Leads need to be qualified in the sense that marketers, sales reps, and account managers think these leads are worth following and that they have a high chance of conversion.

This helps sellers avoid wasting time. Plus, they are already often stereotyped as inconsiderate in their approach, trying to sell products to people who are clearly not interested or who are targeting the right audience.

Working with qualified leads would help change that perception and allow sales teams to have important conversations with prospects so they can provide the right services and close deals faster.

Sales and marketing teams need to work together to achieve a mutual understanding of leadership skills and then make sure they are aligned with the tools that will make them a reality.

Use of technology

When each team does its own thing with incompatible tools and executes disjointed strategies, the operational gaps widen and the business malfunctions.

This is where the use of technology comes into play.

Many companies are likely already using Customer Relationship Management (CRM) platforms and marketing automation to speed up outbound and inbound efforts, but few are likely to use Sales Engagement Platforms (SEPs). These are changing the mechanics of sales and marketing dramatically.

SEPs are not intended to replace CRMs and marketing automation software. Instead, they are designed to bridge operations and improve alignment.

SEPs can be seamlessly integrated with existing tools to automate the data collection, analysis, and output required to move leads through the pipeline and ensure everything is at the right pace. This saves marketing time and allows the sales team to tune in to their real talent – converting leads into cash.

Share customer data

Without using a SEP, the only way to move customer data from one team to another is to manually retrieve it, share it, and then manually re-enter it. This takes a lot of time and leaves a lot of room for errors that are inefficient and unsafe.

This creates a disruption, which means that data is trapped in various tools that are not communicating properly. SEPs break down these barriers between departments, connect tools and enable the necessary parties to access the data they need.
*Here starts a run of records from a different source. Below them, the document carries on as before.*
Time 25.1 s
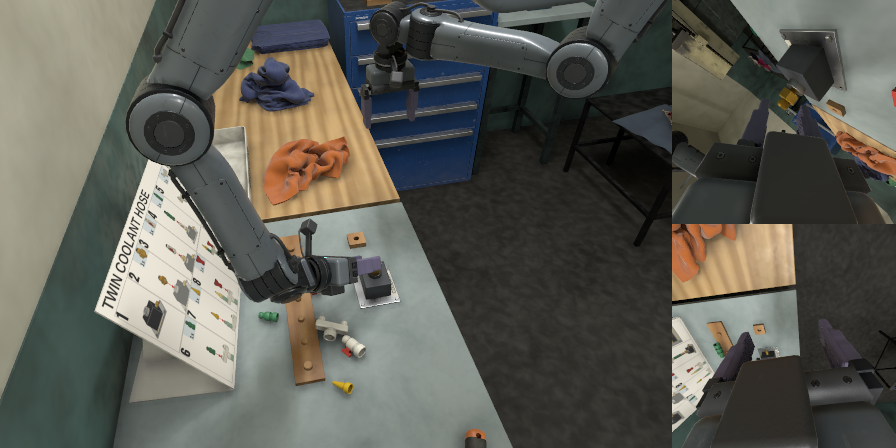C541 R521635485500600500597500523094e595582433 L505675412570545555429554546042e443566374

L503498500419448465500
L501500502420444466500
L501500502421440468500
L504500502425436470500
With all the data in one place, organizations can use analytics and A / B testing tools to tailor the best news to the needs of each industry and then share the results with those within the organization. This in turn enables a more targeted, account-based approach with clear, personalized messages for each account.

Adequate lead response

When a prospect shows interest, they’ll expect a response from sales or marketing almost immediately. Any delay can stall a sale, and traditional processes don’t allow for quick responses or a quick transition between marketing and sales.

A SEP ensures that the right employee is notified at the right time to contact management. They can also personalize the first few emails based on the data they have collected. This will set up triggers that put prospects in the correct automated order based on their activity.
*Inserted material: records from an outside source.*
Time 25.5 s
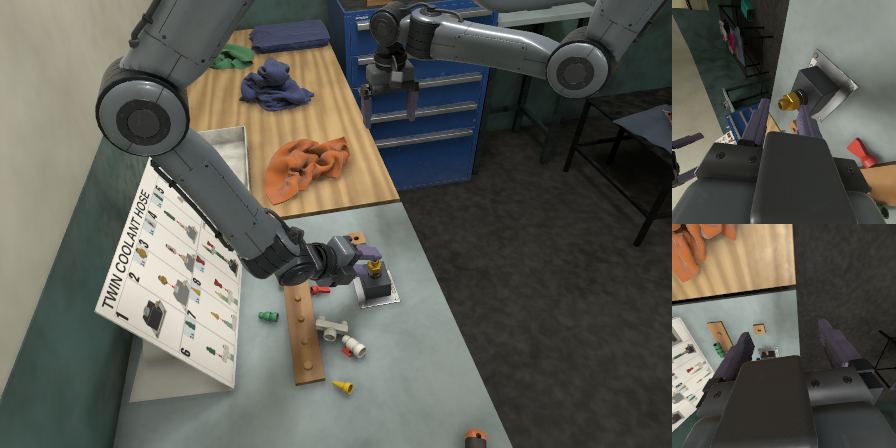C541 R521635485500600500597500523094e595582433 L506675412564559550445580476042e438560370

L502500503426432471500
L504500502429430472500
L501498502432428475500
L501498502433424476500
This ensures that there is no delay between interest and contact, which enables a smooth buyer journey.

Perfectly timed messaging

The timing of your message and your touchpoints is vital throughout the customer journey because you want the prospect to get the response when they see it.
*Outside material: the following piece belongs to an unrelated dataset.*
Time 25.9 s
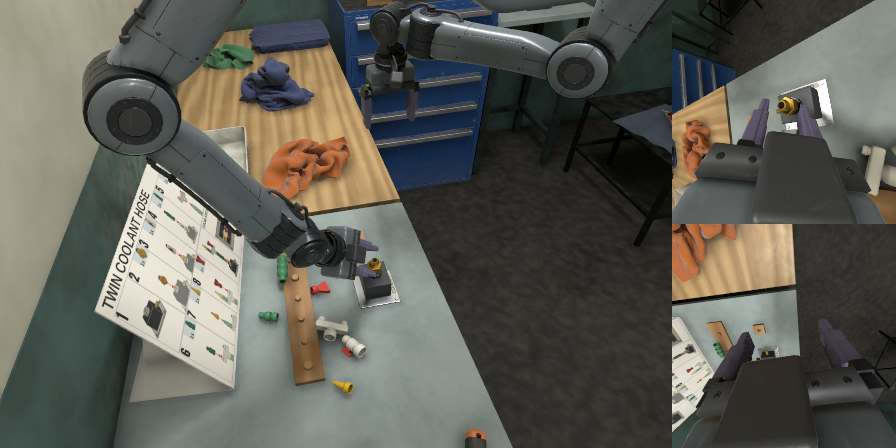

Machine learning, an integral part of SEPs, can be used to streamline this and enables companies to send perfectly timed, personalized messages and sequences.

An example is when employees receive an out-of-office reply: machine learning can be used to process this and schedule a personalized email for the second they come back. This way the salesperson can better manage their time and handle each lead in the most efficient way possible.

The best sales and marketing departments act like the winning team in an F1 race: perfectly coordinated, perfectly coordinated and everyone knows their roles. However, this can only happen if they have all the necessary components: the sales rep as the driver, the marketing team working at the speed of light as the pit and engineering team, and the SEP as the engine.

Tom Castley, Vice President of Sales at Outreach UK, heads the London office and has 20 years of experience supporting sales organizations in the European technology space.